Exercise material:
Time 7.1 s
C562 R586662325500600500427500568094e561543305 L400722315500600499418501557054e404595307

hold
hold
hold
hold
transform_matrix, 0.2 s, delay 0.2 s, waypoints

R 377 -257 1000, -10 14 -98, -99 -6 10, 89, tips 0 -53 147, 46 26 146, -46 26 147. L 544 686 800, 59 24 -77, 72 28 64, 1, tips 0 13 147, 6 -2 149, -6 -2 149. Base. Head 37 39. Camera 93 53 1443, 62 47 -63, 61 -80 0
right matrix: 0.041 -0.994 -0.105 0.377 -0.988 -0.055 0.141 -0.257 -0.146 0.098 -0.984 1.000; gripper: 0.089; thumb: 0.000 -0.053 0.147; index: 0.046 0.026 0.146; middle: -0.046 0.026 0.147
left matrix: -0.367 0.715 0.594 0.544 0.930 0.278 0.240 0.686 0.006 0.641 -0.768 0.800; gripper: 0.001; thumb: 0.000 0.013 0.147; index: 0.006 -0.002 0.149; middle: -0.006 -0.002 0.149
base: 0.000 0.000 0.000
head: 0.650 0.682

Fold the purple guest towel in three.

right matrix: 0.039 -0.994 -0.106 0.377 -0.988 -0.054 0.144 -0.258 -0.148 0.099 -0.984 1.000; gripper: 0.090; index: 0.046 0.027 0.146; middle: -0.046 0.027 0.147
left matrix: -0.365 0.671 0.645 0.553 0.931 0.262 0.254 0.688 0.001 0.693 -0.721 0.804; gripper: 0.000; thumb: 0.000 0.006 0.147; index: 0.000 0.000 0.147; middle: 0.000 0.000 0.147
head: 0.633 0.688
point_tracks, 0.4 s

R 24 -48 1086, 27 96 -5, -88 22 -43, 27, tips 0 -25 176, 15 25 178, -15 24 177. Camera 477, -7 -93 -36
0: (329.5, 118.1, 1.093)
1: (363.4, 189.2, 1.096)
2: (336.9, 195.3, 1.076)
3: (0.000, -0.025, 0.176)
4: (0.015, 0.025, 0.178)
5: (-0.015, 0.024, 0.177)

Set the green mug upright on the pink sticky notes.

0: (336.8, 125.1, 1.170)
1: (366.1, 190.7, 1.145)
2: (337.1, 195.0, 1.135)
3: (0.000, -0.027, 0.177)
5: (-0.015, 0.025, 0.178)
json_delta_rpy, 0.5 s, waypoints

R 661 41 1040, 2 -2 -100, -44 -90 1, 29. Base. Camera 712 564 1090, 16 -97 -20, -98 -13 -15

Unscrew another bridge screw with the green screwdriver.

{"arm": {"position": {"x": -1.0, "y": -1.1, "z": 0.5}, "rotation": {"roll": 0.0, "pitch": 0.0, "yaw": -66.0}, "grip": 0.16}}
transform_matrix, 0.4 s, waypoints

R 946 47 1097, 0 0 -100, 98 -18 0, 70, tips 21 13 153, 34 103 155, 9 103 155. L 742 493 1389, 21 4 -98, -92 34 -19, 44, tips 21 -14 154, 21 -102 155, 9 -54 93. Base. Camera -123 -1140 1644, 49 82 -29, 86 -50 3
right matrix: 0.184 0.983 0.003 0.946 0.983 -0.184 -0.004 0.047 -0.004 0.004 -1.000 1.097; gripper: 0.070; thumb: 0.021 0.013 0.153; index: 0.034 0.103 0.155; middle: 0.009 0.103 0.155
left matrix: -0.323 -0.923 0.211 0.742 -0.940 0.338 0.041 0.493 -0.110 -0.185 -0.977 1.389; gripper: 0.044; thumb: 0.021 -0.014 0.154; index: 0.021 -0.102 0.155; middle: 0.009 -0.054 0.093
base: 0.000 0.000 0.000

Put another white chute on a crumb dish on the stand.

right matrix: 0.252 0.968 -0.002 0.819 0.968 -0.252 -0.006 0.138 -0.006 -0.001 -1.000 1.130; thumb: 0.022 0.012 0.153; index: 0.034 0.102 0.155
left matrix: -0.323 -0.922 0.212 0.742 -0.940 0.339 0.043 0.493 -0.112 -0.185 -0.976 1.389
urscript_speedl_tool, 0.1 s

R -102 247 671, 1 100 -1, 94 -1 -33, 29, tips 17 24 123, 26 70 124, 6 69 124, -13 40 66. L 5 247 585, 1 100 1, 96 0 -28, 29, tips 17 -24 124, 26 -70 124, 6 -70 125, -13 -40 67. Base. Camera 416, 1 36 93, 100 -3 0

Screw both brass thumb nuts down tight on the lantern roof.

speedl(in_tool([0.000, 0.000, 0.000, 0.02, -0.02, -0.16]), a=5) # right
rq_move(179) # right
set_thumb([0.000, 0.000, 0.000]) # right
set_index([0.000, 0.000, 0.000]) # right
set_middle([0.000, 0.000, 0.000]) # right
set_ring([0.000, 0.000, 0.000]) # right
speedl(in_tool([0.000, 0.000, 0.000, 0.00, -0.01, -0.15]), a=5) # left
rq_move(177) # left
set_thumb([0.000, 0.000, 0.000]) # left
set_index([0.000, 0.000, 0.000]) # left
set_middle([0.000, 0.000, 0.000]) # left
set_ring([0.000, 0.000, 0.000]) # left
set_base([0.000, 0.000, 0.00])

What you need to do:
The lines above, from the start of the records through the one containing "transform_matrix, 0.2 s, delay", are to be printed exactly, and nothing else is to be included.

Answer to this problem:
Time 7.1 s
C562 R586662325500600500427500568094e561543305 L400722315500600499418501557054e404595307

hold
hold
hold
hold
transform_matrix, 0.2 s, delay 0.2 s, waypoints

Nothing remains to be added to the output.